The original Governing our Schools report was written in 2008 by Education and Employers’ CEO Nick Chambers (then Director of Education at Business in the Community) for the National Council for Educational Excellence ,which was chaired by Prime Minister Gordon Brown. The Governing our Schools report recommendations included clarifying and simplifying the purpose of school governing boards, enhancing their status, and reducing the range of their responsibilities, allowing them to concentrate on scrutiny and strategic development.
The report and its recommendations were based on a specially commissioned report by the University of Bath led by Professor Chris James. The School Governance Study examined the effectiveness of school governance and presented findings from a survey of school governors across England about the roles and responsibilities of school governing bodies. The researchers concluded that although school governing is a crucial and valuable aspect of education in England, the role of the governor and the process of governing was:
“Overloaded, overcomplicated, and overlooked.”

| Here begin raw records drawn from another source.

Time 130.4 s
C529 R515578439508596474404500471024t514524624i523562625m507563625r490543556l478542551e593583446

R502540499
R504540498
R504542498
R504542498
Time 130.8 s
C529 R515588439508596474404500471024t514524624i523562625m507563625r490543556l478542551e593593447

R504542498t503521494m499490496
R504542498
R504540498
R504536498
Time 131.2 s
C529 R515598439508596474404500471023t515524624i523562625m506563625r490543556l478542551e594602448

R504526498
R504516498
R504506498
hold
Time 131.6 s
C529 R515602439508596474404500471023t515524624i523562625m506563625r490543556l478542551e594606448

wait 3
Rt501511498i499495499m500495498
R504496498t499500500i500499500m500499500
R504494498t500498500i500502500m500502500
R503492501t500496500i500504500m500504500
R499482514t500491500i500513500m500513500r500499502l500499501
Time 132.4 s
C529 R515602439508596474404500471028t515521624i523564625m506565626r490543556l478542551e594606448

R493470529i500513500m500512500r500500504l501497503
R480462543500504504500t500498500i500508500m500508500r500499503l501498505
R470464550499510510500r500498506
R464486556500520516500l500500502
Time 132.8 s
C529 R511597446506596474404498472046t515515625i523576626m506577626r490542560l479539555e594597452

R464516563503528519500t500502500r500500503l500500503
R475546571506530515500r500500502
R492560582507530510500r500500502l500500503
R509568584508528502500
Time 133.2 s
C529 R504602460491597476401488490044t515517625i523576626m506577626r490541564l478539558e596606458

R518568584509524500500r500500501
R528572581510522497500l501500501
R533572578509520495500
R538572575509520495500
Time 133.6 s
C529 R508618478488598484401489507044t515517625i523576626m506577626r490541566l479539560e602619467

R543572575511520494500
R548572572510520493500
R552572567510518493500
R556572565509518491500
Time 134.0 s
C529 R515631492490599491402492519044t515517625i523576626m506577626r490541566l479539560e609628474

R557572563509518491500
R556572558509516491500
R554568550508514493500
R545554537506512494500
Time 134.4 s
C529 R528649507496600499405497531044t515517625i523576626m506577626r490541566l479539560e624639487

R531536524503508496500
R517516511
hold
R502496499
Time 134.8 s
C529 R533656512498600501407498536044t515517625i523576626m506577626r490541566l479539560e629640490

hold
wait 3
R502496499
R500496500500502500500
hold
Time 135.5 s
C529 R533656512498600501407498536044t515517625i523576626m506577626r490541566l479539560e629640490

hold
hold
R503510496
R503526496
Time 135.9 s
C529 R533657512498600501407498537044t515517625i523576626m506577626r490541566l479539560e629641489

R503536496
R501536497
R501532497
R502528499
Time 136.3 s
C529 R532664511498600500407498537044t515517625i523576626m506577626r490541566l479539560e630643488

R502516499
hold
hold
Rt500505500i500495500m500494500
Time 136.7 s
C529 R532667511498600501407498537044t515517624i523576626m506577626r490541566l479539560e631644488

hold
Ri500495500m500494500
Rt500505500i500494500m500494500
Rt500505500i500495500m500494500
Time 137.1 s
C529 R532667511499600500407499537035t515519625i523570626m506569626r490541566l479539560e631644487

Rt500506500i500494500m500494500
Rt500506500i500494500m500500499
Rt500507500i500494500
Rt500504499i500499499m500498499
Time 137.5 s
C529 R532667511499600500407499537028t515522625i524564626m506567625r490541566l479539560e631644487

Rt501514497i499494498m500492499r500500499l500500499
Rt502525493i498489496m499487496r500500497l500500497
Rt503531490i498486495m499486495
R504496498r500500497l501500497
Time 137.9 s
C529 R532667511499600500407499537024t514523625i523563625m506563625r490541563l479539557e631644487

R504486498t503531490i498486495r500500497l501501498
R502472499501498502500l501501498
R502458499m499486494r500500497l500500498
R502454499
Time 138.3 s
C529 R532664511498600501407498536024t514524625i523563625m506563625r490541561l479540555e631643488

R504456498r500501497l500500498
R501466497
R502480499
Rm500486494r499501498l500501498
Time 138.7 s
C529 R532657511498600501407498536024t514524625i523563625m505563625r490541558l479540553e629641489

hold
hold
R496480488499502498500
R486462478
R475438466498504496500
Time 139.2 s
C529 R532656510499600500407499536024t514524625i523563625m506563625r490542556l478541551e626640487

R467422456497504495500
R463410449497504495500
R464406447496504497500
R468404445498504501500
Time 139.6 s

Education and Employers revisited the original research a decade on in the Governing our Schools: 10 years on report, part written by their Deputy CEO Dominic Judge.
After competitively winning a contract from the DfE to deliver the service in 2016, the charity secured a further extension under the contract before securing a continuity of service extension for a further year during Covid. At this point the budget was reduced by 45% but with reduced KPIs.
A year later Education and Employers won a new competitive tender to deliver at the start of 2022. This contract continued at 45% reduced funding (but on doubled KPIs) and lasted for a further two years, being extended for six months, before the service finally closed on 30th September 2024. This, due to the DfE ceasing to directly fund any governor recruitment support for schools.